父子们唏嘘一会儿,耿正忽然想起了那个生前一直关照白娘娘的船老大,轻轻地对耿老爹说:“爹,你知道了吗?船老大伯伯已经不在了。”
耿老爹轻轻地叹一口气,说:“唉,俺知道。俺问过了,现在是当时的船老二执掌着那一摊子事儿呢。唉,没有能再见这老兄一面,好人哪!”
耿正说:“他是个很难得的好人,这些年一直在关心照顾着娘娘呢!”
耿直说:“爹,俺们过江时,在渡船上俺哥还拉了一段儿二胡曲儿呢,俺和姐姐也往江里洒了一些糖果和纸钱,为了白幺爹,也为了老大伯伯。对了爹,黄河边上的那个‘滩头村’三年前就被决堤的黄河水给冲没了,俺们还去祭奠了爷爷和奶奶,但只在那棵椿树下,河滩上翻浆呢,太陷脚了进不去。”

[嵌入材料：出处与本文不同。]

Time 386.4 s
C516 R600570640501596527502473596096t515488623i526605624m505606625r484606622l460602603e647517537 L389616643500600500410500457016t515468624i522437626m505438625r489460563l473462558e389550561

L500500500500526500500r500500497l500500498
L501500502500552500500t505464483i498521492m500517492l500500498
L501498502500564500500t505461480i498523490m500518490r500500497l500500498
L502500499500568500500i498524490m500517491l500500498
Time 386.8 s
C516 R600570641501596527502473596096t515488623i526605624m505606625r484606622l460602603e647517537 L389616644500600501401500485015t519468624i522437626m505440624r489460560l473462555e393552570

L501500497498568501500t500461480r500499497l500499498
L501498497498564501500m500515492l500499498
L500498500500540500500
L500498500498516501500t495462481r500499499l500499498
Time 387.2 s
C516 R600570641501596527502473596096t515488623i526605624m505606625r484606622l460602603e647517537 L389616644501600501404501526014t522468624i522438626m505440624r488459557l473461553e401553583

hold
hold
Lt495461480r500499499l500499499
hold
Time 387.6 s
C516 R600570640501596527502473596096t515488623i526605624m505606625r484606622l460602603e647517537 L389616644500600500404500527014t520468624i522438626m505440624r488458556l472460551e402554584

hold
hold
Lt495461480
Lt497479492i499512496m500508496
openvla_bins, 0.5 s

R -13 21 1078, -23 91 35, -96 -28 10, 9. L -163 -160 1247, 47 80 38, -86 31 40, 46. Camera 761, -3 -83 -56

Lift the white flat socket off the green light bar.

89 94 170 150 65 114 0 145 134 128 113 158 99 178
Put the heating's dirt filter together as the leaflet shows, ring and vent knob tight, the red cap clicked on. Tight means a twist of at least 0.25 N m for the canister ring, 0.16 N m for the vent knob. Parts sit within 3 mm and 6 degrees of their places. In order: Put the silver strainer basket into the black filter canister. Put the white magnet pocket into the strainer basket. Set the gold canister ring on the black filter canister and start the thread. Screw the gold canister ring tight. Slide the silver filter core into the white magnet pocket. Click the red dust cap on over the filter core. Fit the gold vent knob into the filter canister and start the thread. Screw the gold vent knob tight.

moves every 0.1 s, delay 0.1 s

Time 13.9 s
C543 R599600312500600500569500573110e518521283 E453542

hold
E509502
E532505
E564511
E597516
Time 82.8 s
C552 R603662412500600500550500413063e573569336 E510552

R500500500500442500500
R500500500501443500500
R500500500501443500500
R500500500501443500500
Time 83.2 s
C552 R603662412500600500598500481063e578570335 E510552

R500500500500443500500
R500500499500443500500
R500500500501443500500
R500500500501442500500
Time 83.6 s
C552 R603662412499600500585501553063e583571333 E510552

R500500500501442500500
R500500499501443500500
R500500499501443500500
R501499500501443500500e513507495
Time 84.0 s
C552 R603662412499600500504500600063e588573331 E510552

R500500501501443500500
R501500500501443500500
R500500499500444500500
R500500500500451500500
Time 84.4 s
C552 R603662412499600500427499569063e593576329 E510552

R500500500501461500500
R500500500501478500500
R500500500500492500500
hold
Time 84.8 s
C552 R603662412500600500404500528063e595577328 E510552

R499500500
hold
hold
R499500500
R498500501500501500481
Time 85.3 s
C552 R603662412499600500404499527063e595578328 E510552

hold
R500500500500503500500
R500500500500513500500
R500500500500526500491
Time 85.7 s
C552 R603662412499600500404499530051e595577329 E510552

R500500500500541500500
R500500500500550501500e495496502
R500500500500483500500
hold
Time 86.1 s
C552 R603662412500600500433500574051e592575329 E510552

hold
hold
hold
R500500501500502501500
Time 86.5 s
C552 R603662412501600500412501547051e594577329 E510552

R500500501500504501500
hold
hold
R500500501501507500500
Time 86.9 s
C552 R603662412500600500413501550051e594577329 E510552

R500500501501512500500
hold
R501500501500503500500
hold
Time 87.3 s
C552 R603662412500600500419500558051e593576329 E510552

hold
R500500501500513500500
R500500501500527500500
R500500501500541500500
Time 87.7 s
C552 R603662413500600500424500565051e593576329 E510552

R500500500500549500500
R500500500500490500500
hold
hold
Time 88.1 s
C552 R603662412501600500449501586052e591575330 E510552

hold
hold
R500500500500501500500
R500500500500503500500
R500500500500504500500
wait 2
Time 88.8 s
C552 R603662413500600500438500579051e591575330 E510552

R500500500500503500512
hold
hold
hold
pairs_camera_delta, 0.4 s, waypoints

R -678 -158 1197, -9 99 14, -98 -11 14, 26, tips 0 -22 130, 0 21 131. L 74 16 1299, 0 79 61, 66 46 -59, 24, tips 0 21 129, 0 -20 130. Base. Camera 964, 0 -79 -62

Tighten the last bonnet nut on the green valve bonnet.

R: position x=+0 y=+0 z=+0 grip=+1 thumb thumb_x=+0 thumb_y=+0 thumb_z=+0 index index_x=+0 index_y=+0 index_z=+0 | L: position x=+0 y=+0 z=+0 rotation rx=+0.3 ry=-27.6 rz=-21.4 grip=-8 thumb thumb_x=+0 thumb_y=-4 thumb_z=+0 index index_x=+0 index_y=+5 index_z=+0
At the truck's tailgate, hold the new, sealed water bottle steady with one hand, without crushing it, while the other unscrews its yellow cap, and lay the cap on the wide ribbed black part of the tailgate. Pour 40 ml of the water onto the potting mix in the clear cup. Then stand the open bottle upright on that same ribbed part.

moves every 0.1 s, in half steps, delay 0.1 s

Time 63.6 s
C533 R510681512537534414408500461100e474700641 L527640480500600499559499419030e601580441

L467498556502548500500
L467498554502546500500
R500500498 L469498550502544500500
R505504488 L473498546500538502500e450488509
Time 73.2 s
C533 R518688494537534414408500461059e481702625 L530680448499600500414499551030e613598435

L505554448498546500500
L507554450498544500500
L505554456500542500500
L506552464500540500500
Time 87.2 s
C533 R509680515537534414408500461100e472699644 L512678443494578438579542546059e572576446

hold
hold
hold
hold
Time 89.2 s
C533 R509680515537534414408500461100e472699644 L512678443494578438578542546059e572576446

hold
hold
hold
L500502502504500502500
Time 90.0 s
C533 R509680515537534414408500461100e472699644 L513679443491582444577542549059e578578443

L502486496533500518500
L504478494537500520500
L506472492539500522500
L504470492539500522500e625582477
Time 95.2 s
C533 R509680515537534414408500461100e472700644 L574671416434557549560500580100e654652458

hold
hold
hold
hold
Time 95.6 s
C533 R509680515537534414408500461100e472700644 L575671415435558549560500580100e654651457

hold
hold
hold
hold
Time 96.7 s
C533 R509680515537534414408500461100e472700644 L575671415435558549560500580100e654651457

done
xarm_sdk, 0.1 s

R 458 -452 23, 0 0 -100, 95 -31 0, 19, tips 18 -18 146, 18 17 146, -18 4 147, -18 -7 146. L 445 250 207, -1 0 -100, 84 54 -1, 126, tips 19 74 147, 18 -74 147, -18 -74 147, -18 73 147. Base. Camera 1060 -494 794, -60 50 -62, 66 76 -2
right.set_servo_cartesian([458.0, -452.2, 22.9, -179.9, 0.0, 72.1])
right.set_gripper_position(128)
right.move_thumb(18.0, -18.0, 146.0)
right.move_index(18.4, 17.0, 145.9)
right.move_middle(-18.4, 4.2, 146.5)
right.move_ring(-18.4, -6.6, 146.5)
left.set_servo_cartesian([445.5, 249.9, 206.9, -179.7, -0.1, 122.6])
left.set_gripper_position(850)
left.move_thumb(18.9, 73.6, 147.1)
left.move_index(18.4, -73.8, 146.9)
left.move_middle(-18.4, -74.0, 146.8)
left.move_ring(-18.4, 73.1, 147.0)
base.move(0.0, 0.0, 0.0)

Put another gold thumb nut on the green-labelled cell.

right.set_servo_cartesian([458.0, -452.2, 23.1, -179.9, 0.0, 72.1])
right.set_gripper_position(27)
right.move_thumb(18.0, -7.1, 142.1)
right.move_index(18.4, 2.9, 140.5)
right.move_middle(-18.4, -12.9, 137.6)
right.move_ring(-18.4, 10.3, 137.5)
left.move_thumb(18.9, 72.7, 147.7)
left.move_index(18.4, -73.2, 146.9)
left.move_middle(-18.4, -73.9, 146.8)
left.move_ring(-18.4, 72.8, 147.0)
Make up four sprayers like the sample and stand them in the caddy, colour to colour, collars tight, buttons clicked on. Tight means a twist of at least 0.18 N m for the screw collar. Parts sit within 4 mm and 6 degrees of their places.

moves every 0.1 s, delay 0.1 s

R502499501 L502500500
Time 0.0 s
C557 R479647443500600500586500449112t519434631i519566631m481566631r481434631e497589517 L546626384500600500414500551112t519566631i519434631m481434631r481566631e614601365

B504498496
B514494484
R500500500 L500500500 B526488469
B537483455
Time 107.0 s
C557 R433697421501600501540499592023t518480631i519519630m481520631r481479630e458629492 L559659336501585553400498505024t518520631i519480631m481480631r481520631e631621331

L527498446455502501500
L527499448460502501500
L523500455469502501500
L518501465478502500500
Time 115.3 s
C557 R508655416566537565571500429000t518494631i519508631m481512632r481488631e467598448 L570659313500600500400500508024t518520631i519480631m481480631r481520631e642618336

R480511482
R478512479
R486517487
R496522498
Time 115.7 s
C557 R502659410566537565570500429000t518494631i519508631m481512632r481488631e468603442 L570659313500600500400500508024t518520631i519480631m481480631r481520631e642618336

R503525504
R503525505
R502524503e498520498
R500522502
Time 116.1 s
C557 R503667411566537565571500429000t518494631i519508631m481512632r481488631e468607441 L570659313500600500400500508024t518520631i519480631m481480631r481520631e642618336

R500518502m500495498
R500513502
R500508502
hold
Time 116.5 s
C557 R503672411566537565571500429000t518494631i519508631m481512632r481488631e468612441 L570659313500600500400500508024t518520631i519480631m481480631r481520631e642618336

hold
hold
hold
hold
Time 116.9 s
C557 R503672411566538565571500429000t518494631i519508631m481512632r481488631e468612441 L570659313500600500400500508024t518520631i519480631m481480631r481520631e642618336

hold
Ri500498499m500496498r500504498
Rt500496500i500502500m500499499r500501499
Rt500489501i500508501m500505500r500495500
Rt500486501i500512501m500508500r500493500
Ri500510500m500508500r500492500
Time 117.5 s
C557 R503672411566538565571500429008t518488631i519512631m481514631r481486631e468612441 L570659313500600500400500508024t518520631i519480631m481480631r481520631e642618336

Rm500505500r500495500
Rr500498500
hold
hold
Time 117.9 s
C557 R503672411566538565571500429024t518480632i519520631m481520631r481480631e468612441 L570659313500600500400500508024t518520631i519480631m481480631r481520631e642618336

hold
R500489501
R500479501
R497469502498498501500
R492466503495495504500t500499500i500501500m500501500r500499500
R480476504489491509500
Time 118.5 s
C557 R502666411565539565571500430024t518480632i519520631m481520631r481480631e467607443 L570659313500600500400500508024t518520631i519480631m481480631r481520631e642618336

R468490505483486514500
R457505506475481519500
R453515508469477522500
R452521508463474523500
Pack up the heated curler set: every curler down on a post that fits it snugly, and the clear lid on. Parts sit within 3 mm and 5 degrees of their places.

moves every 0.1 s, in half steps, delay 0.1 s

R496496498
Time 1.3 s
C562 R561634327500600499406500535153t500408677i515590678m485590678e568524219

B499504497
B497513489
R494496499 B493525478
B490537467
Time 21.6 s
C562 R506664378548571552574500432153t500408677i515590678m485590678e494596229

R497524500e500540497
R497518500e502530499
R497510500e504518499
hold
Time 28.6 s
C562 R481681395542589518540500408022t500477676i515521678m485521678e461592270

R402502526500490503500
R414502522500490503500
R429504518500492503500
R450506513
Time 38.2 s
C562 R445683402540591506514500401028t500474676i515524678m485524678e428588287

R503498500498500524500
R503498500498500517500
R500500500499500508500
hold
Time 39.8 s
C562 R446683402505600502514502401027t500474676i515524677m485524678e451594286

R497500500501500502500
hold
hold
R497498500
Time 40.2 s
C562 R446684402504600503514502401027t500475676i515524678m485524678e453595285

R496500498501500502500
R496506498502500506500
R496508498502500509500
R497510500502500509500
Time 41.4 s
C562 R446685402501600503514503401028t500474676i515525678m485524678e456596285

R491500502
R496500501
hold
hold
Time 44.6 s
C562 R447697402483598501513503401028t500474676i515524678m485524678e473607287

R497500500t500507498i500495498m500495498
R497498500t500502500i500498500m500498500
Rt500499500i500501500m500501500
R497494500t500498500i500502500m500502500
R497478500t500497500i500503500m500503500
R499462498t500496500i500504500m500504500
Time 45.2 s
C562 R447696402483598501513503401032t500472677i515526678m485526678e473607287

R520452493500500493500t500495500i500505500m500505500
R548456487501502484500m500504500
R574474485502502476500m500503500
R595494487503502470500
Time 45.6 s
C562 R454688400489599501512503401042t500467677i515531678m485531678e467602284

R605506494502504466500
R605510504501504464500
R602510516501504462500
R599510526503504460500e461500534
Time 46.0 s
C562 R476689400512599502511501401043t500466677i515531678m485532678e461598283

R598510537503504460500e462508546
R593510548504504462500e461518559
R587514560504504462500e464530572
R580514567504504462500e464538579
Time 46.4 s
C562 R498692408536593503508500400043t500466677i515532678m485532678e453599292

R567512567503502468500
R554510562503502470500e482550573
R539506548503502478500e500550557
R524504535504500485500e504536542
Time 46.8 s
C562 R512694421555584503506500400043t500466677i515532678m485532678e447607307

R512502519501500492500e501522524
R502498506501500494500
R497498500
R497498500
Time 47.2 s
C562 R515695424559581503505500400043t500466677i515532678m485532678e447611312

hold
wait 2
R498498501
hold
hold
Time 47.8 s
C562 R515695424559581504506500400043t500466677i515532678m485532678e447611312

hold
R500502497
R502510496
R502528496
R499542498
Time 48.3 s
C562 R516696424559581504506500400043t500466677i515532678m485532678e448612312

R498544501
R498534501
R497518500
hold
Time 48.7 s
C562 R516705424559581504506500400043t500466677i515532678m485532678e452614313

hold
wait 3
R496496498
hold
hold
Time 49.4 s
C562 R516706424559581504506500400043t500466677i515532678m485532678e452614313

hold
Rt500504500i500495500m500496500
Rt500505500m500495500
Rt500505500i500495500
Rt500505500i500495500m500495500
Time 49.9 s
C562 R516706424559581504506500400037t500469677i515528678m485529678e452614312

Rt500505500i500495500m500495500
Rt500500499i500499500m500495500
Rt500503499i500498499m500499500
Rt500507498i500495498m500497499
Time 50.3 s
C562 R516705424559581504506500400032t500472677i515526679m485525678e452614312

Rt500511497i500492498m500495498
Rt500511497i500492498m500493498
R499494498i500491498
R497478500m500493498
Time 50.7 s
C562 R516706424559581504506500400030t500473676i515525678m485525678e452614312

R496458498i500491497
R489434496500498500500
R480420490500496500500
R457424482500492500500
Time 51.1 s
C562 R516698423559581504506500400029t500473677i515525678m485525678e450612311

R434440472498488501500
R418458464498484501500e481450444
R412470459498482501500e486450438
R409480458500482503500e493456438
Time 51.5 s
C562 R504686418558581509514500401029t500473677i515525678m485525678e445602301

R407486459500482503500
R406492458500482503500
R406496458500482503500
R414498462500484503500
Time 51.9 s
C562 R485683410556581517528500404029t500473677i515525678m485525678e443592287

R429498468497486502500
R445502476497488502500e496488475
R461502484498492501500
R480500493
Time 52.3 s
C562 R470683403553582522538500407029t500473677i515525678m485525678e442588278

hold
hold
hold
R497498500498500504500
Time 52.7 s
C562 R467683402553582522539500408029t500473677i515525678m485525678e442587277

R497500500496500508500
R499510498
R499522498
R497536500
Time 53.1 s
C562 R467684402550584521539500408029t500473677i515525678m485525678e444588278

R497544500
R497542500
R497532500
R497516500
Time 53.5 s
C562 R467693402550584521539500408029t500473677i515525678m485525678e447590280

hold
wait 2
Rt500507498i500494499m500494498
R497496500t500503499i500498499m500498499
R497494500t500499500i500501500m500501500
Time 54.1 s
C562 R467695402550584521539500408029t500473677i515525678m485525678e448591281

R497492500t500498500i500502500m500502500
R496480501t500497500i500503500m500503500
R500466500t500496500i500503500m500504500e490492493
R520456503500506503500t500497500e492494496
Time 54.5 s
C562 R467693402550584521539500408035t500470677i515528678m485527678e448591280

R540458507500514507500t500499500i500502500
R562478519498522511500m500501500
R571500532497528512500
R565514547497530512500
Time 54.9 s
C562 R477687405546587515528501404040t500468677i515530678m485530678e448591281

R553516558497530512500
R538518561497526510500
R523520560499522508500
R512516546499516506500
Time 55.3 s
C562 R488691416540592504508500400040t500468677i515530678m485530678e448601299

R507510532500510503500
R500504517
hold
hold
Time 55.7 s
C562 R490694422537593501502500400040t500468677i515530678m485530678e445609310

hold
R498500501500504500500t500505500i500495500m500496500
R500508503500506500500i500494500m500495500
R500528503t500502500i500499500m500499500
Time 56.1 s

耿老爹再次轻轻地叹一口气,说:“唉,这人活哇,有的时候还真是无常啊!祭奠过了就好了。爹这一路哇,只顾伤心了;不管是活人,还是故人,都感觉没脸再见、再述说什么了……”
尚武难过地说:“爹这一路上,没有一天不偷偷地掉眼泪……”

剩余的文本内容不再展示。